Crimes sexuais e assassinatos em cidades-polo avançam em Minas

Minas Gerais experimentou no primeiro semestre deste ano alívio em indicadores de segurança pública, mas a violência mantém o alerta ligado em crimes como estupros cometidos contra as parcelas mais vulneráveis da população e assassinatos em algumas das cidades-polo e de médio porte no estado, onde esse tipo de ocorrência chegou a ter salto de até 71% – caso de Divinópolis.

Apesar do desafio que representam esses índices e questões como os ataques a bancos e a caixas eletrônicos no interior, cada vez mais violentos, o estado teve nos primeiros seis meses de 2017 queda em 10 das 12 estatísticas criminais analisadas pelas autoridades, segundo divulgou ontem o governo mineiro, em reunião da Câmara de Coordenação das Políticas de Segurança.

Os dois indicadores que subiram são exatamente os estupros e tentativas contra pessoas vulneráveis (menores de 14 anos e portadores de distúrbio mental, por exemplo). Autoridades atribuem o quadro à maior divulgação dos canais de denúncia e campanhas para evitar esse tipo de crime, além da mudança na legislação. Em 2009, a Lei 12.015 passou a considerar atos libidinosos como crime de estupro, independentemente de conjunção carnal.

Por outro lado, segundo a Secretaria de Segurança Pública (Sesp/MG), de janeiro a junho de 2017, considerando todo o estado, houve queda nos casos de roubo, estupros e tentativas (excluídas as ocorrências contra pessoas vulneráveis), homicídios e tentativas, lesões corporais, furtos, extorsões, extorsões mediante sequestro (redução de 50,9%) e sequestros e cárceres privados, sempre na comparação com igual período do ano passado (veja arte).

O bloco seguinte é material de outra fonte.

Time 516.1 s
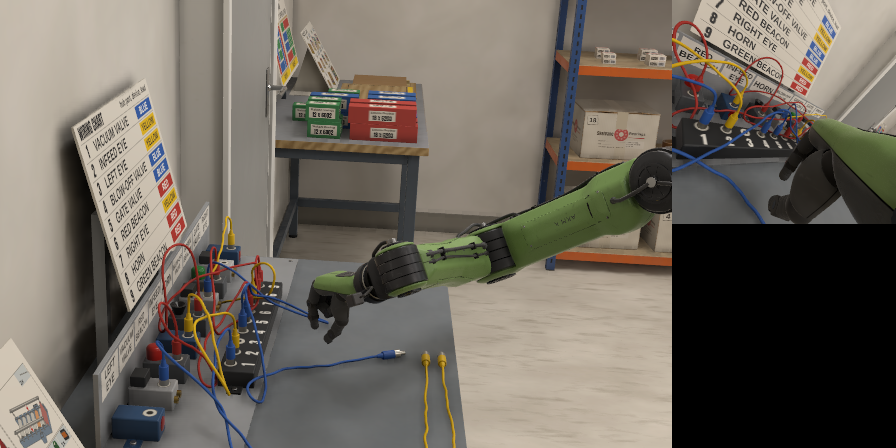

No caso dos roubos, que vinham subindo seguidamente, a queda foi a mais significativa dos últimos seis anos em Minas. O recuo de 8% representa, segundo as autoridades de segurança, 5,3 mil ocorrências a menos na comparação com o ano passado. Neste primeiro semestre, segundo o balanço, 57% dos municípios não tiveram registro desse tipo de crime contra o patrimônio ou marcaram índice estável ou em queda.

Em seu pronunciamento, o governador Fernando Pimentel (PT) se mostrou satisfeito com os resultados obtidos pelas forças de segurança de Minas, e comparou os dados com a situação do Rio de Janeiro e de São Paulo. “Os números são positivos e mostram que, de fato, o trabalho que vem sendo feito pelas forças de segurança do estado estão produzindo resultados melhores do que a média nacional. O Rio de Janeiro neste ano perdeu 94 policiais militares entre janeiro e junho, um número extremamente expressivo.

Eu diria que é quase uma estatística de guerra. Em São Paulo, outro grande estado vizinho e irmão nosso, eu não tenho o número das perdas das forças e segurança, mas tenho outro número espantoso: morreram 454 cidadãos paulistas em confrontos com as forças de polícia de janeiro a junho. São dois números aterradores, e, felizmente, não temos nada nem sequer parecido em Minas Gerais”, enfatizou o governador.

Homicídios avançam

Os homicídios em Minas caíram 3,9% no primeiro semestre de 2017 na comparação com os primeiros seis meses do ano passado. Apesar da redução em âmbito estadual, a situação de cidades-polo e de médio porte mineiras chama a atenção, por terem registrado aumento expressivo nas ocorrências de assassinatos no primeiro semestre de 2017.

No caso mais grave, em Divinópolis, na Região Centro-Oeste de Minas, o número deu um salto de 71%. Em Uberlândia, no Triângulo Mineiro, o aumento foi de 24%, enquanto em Nova Serrana, no Centro-Oeste do estado, as ocorrências subiram 19%, mesmo índice registrado em Santa Luzia, na Região Metropolitana de Belo Horizonte.

O relatório da Secretaria de Estado de Segurança Pública também identificou um aumento de 12,91% nas apreensões de arma de fogo no estado neste primeiro semestre de 2017. Foram 1.915 artefatos recolhidos. No mesmo período, em 2016, o arsenal retirado das mãos de criminosos somou 1.696 unidades.

Em Belo Horizonte, o aumento do índice de apreensão é ainda maior, chegando a 17,6%. A quantidade de drogas apreendidas também registrou aumento. Em 2016, nos primeiros seis meses, foram 24.488 ocorrências, enquanto de janeiro a junho de 2017 o número de registros foi de 31.112, crescimento de 13,1%. Em BH, em comparação com igual período de 2016, houve aumento de 25,9% nas apreensões de entorpecentes.